ADD can (potential) write stack to store its result, while BR will NEVER write stack because its doesn’t have a result.

You might be able to get away with this on some platforms. However, you can’t assume this in general; the LLVM IR makes no guarantees at all about which instructions read and write the stack frame and which do not. The branch could load its argument from the stack frame or from a global value pool. On a VLIW machine, it could be packed into an instruction that also contains a read/write from/to the stack frame. Maybe the processor only supports indirect branch instructions.

Whether you want to count on LLVM IR branches writing to the stack depends on what hardware architecture you’re using and what you’re doing. If you’re counting memory accesses for a heuristic only on x86, then assuming branches don’t write to memory seems like a reasonable assumption.
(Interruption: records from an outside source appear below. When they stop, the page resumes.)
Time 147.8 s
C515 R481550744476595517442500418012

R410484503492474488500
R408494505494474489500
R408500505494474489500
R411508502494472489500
If you need an accurate count on all supported platforms, I’d look into analyzing the generated machine code.

– John T.

Hi Chuck,

I need to figure out all LLVM Instructions that may write to memory.

I->mayWriteToMemory()

Ciao, Duncan.

Duncan,

I looked at this function even before starting the discussions.

I think it respects LLVM's principle that only Loads and Stores (+VAArg, and maybe Call) that can access global memory, but doesn't address the issues of accessing stack frames or stack objects.

Thank you for the hint.

Chuck

Hi Chuck,

I looked at this function even before starting the discussions.
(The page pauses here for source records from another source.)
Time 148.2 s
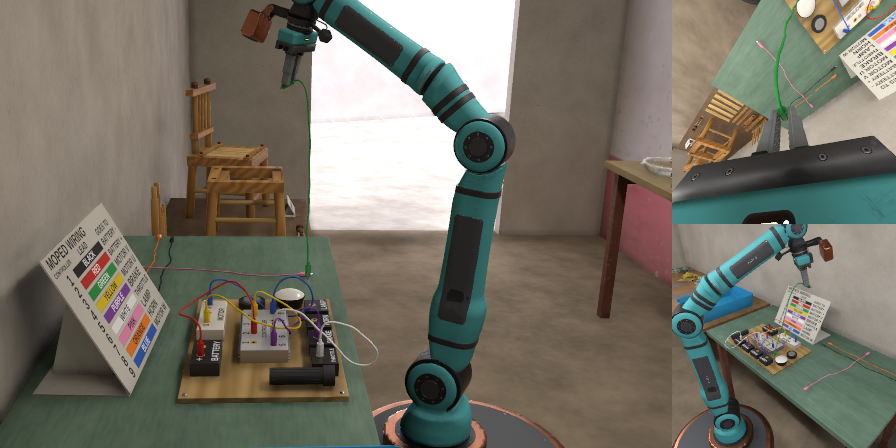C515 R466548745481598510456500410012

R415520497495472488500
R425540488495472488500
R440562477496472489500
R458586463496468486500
I think it respects LLVM's principle that only Loads and Stores (+VAArg,
and maybe Call) that can access global memory, but doesn't address the
issues of accessing stack frames or stack objects.

I think you need to look at the code generators, since what you're asking
doesn't make much sense at the IR level. For example pretty much *any*
IR instruction could result in accessing the stack if the code generator
spilled registers to the stack.

Ciao, Duncan.